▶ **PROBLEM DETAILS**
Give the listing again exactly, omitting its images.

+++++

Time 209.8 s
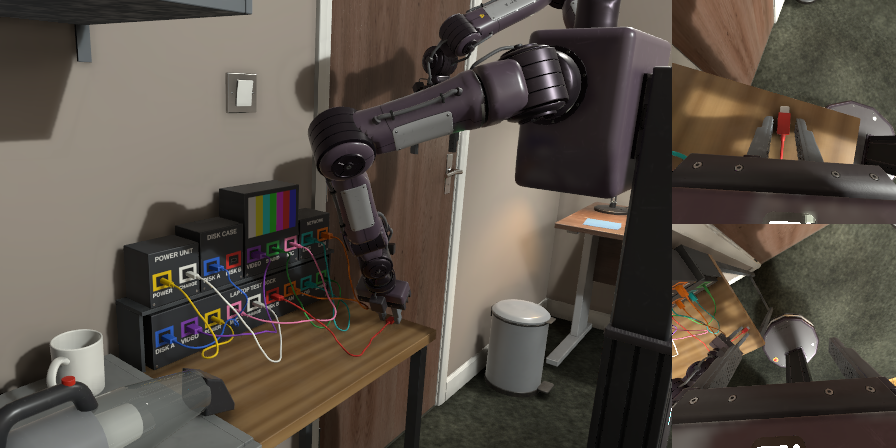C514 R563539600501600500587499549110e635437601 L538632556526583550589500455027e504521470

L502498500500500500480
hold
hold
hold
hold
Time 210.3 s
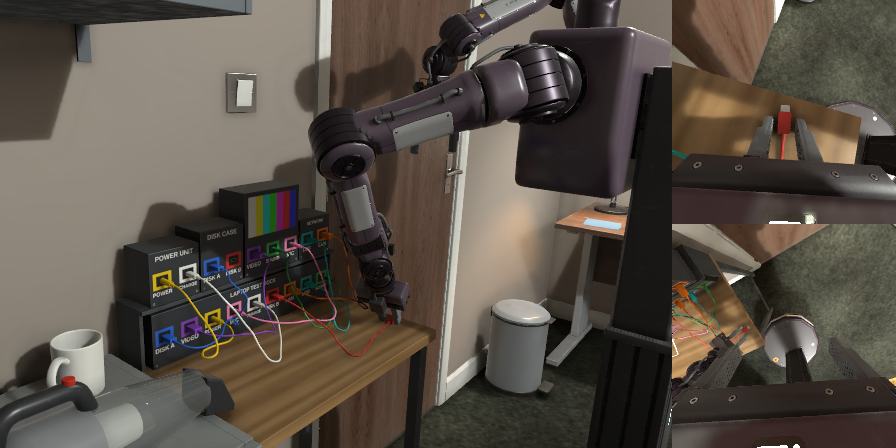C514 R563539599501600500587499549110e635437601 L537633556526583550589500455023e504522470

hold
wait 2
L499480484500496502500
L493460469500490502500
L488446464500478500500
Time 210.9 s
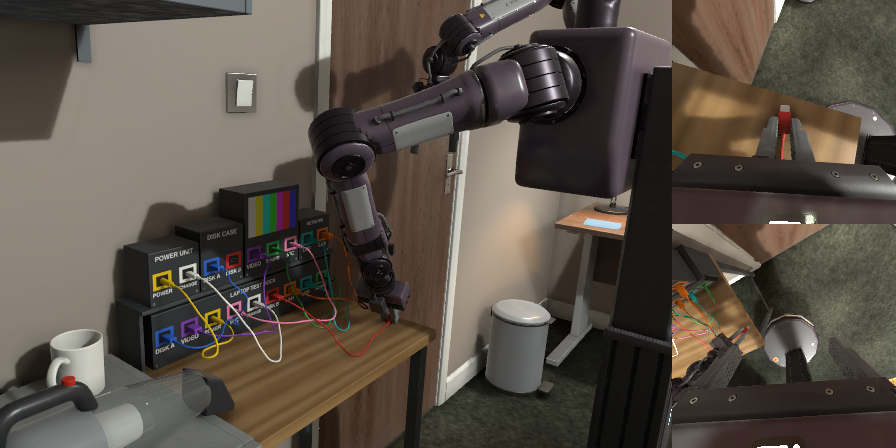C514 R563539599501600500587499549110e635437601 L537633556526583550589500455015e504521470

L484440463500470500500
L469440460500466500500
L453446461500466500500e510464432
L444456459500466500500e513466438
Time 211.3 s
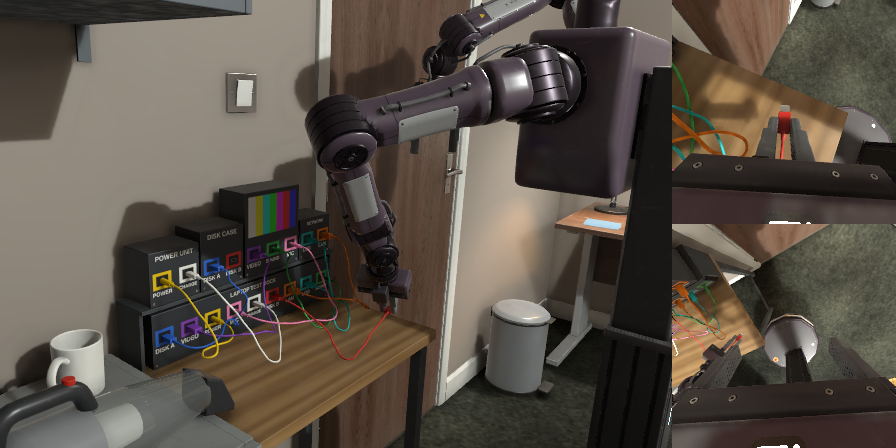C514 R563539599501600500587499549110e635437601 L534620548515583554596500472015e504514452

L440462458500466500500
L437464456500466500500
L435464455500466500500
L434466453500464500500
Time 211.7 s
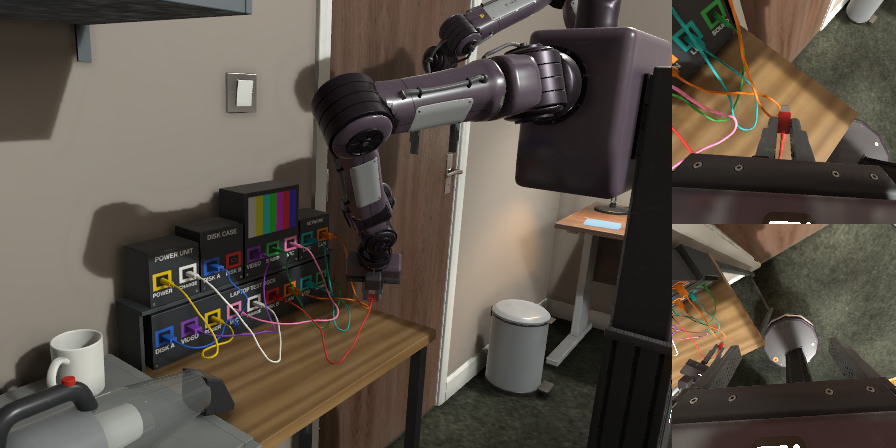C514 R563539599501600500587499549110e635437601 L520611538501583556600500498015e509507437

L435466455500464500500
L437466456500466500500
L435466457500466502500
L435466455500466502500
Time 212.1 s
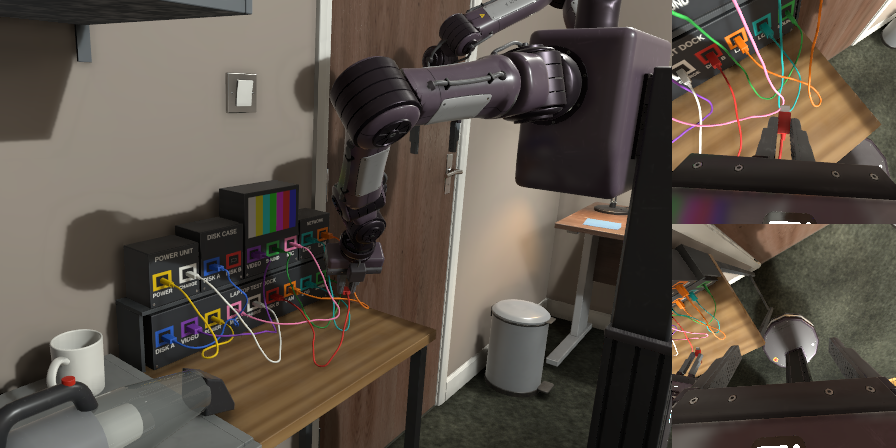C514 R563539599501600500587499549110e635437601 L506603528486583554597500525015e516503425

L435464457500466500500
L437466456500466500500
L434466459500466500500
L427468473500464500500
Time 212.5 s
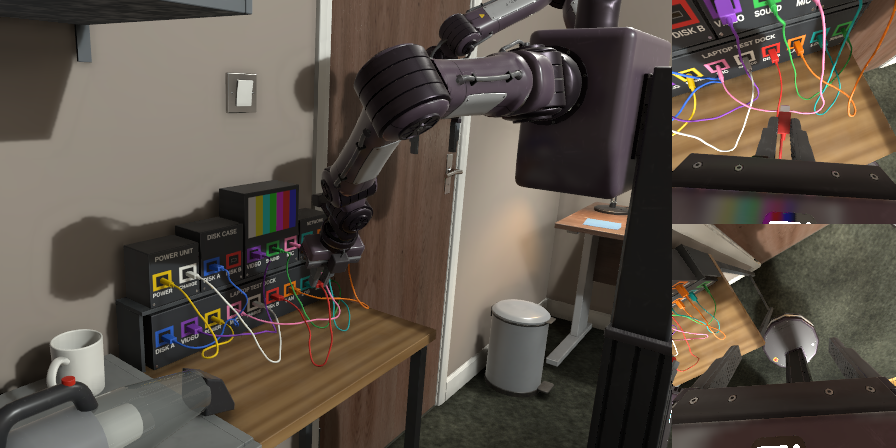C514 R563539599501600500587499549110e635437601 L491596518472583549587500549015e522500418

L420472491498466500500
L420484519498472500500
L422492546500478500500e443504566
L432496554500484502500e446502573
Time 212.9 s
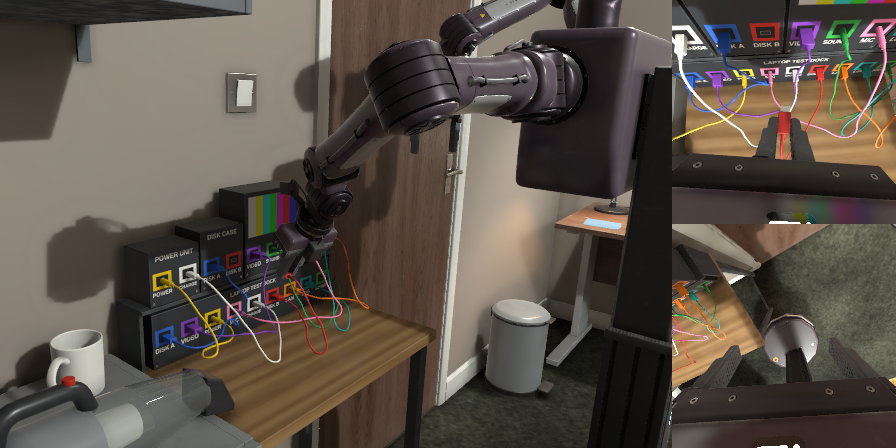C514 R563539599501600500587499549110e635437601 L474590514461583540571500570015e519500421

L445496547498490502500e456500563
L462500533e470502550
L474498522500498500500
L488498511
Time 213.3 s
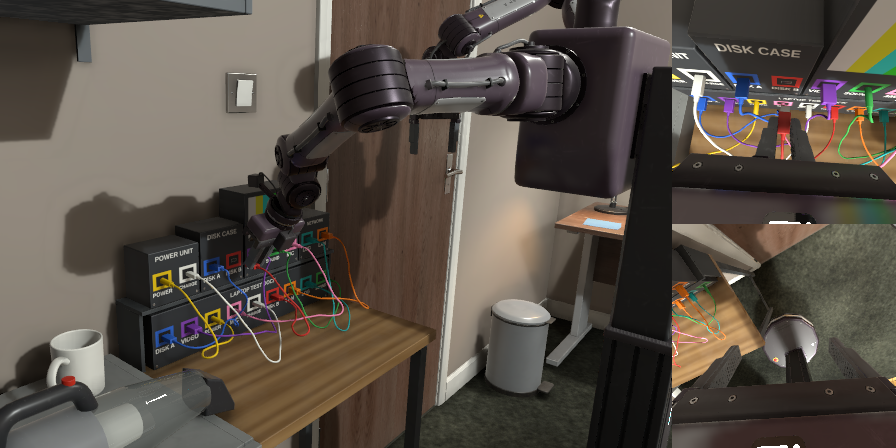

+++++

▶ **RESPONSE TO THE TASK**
Time 209.8 s
C514 R563539600501600500587499549110e635437601 L538632556526583550589500455027e504521470

L502498500500500500480
hold
hold
hold
hold
Time 210.3 s
C514 R563539599501600500587499549110e635437601 L537633556526583550589500455023e504522470

hold
wait 2
L499480484500496502500
L493460469500490502500
L488446464500478500500
Time 210.9 s
C514 R563539599501600500587499549110e635437601 L537633556526583550589500455015e504521470

L484440463500470500500
L469440460500466500500
L453446461500466500500e510464432
L444456459500466500500e513466438
Time 211.3 s
C514 R563539599501600500587499549110e635437601 L534620548515583554596500472015e504514452

L440462458500466500500
L437464456500466500500
L435464455500466500500
L434466453500464500500
Time 211.7 s
C514 R563539599501600500587499549110e635437601 L520611538501583556600500498015e509507437

L435466455500464500500
L437466456500466500500
L435466457500466502500
L435466455500466502500
Time 212.1 s
C514 R563539599501600500587499549110e635437601 L506603528486583554597500525015e516503425

L435464457500466500500
L437466456500466500500
L434466459500466500500
L427468473500464500500
Time 212.5 s
C514 R563539599501600500587499549110e635437601 L491596518472583549587500549015e522500418

L420472491498466500500
L420484519498472500500
L422492546500478500500e443504566
L432496554500484502500e446502573
Time 212.9 s
C514 R563539599501600500587499549110e635437601 L474590514461583540571500570015e519500421

L445496547498490502500e456500563
L462500533e470502550
L474498522500498500500
L488498511
Time 213.3 s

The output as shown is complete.